One of the oddest items I ever used as a piece of exercise equipment: a pillowcase. My trainer put three 35-pound weight plates inside their own pillowcases, and I had to slide them across the floor in a low mountain-climber-type move. The set fried my glutes and scorched my lungs, but it also showed me that if you’re inventive enough, you can use just about any old thing to work your body—and your brain.
Even if you’re not a ball-game sort of athlete, thinking about coordination and balance will sharpen your focus, which will translate to better performance in your main athletic endeavors, says Joel Harper, a New York City celebrity trainer who uses sports equipment with his clients. For a change-up from your usual routine and to work your core, balance, coordination, and various other muscles, try the following moves from Harper:
Tennis Ball Quad Pull
While standing, grab your left foot with your left hand and gently pull your foot toward your left glute to stretch your left quadricep. At the same time, toss a tennis ball with your right hand into the air above your head (like a serve) and catch with your right hand. Do 10 times in a row on each side.
Tennis Ball Catch
Face a partner from about eight feet away. With your feet together, stand on your toes. Each person holds a tennis ball in their right hand. Simultaneously toss the ball so you each have to catch with your left hand. “This really centers your brain, works coordination and balance as you have to think through going right to left,” Harper says. Do it until you can do it 25 times in a row without either of you dropping a ball. Don’t have a partner? Stand (on your toes, or on one leg) facing a wall with a ball in each hand and toss both against the wall—then catch them both—at the same time.
Basketball Clock Plank
Get in a pushup position with toes on the ground and both hands on the ball.

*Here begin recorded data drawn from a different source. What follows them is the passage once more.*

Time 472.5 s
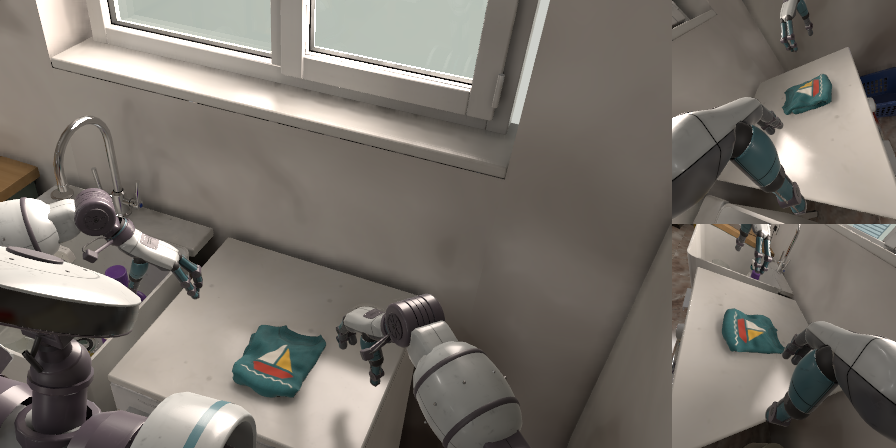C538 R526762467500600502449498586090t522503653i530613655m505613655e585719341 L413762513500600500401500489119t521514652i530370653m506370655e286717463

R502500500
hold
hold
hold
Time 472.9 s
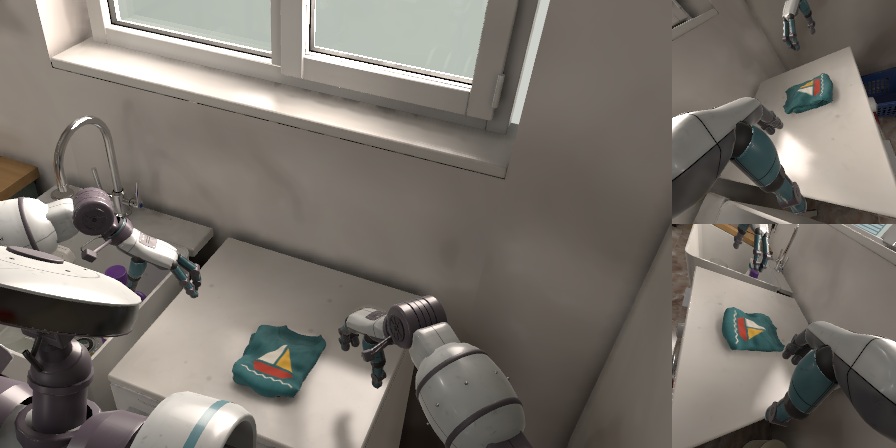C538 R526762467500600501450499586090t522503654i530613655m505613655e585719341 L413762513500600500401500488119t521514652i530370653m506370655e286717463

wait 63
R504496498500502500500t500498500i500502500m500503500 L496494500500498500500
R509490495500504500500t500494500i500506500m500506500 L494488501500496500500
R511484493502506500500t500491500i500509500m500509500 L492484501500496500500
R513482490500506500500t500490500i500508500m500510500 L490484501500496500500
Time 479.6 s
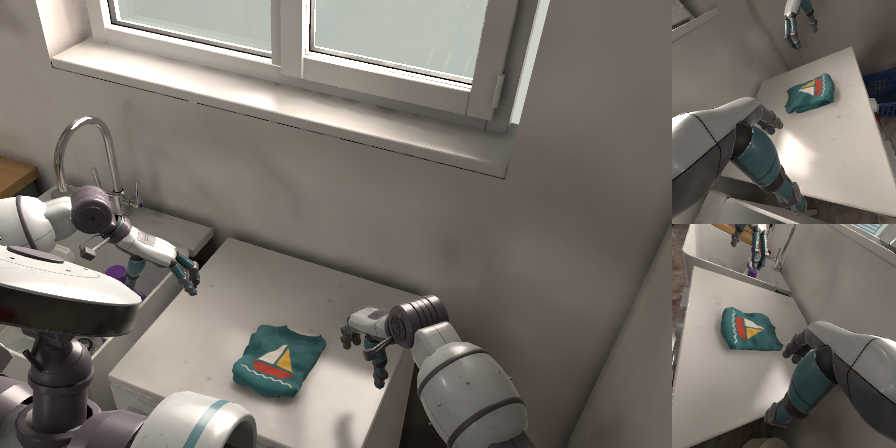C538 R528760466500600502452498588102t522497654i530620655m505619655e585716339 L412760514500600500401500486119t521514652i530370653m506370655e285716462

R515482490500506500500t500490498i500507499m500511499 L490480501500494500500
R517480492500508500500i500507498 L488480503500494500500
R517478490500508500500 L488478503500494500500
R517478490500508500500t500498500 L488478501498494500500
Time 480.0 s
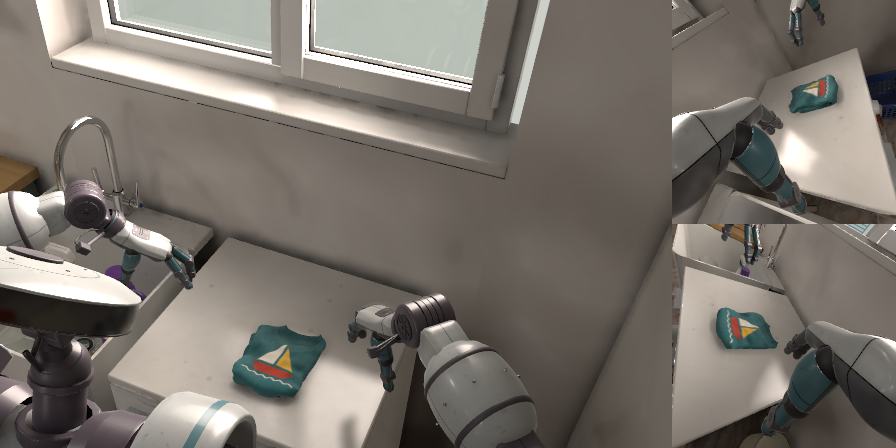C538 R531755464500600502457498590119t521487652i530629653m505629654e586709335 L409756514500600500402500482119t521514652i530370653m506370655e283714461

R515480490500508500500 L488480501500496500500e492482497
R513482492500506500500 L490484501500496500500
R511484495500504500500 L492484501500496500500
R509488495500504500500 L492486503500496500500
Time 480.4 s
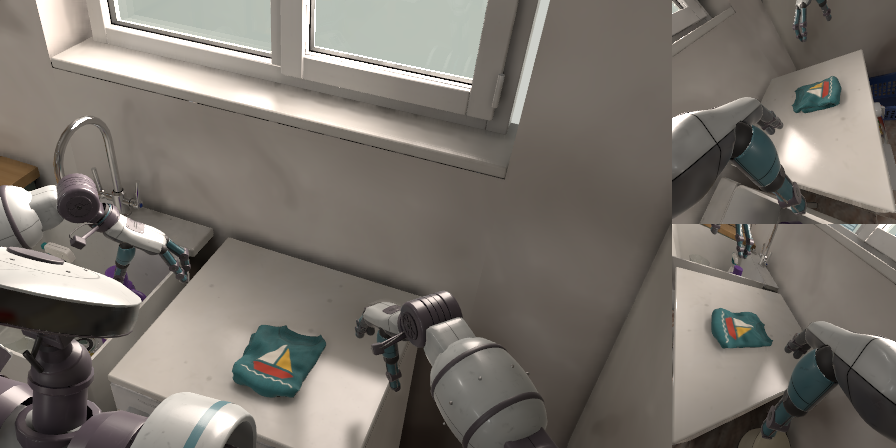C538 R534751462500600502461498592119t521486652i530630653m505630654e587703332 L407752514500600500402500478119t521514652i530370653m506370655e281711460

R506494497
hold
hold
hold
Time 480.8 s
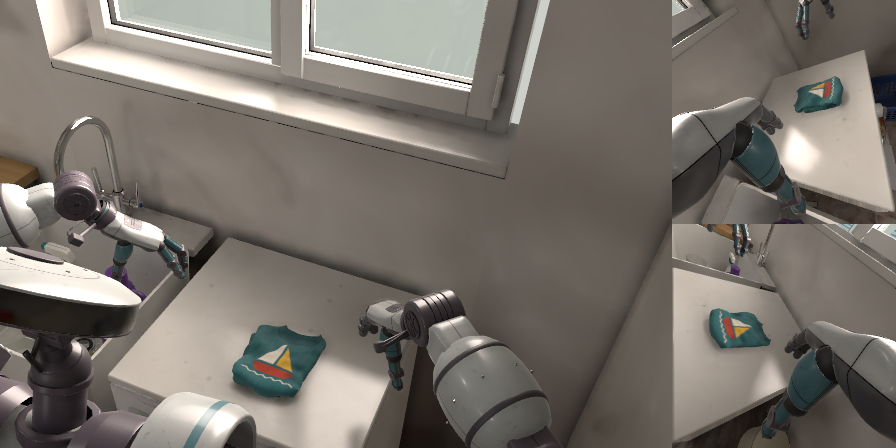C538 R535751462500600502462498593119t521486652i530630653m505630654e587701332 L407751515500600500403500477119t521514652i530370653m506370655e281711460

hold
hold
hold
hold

Walk around the ball clockwise for one rotation, then counterclockwise for one rotation. When that gets too easy, try doing it with one hand. This really works your wrists, shoulders, core, and balance.
Volleyball Side Plank
Get into a side plank with your left elbow and forearm on the ground, keeping your body straight and your hips elevated. Hold a volleyball in your right hand, with your arm straight above you (so it’s perpendicular to the ground). Rotate your shoulder to lower the ball to the back of your left hand on the ground in front of you, then bring it back up, while continually holding the plank. Do 25 reps on each side.
Self Frisbee Toss
Balance on your left foot, and throw and catch a Frisbee to yourself with your left hand, tossing the frisbee five feet above your head. Make sure to lift the opposite hand of the leg you’re standing on. “If you use the same side, you’ll have a tendency to lean to balance; this throws your hips out of alignment,” Harper says. Do 10 on each side.
Baseball Hula Hoop
While using a hoop, balance on your toes, and simultaneously toss a baseball back and forth to yourself from hand to hand. “It’s a very efficient workout. It really gets your heart rate pumping and coordination going,” Harper says. Do 50 tosses.
Basketball Core Buster
Sit on a basketball with your hands to your side on the ground. Using your core, gently lean back (about a foot) and lift your feet off the ground and try to keep yourself balanced. When you master that, try taking your hands off the ground, too. Hold for a count of 10 (or more if you can).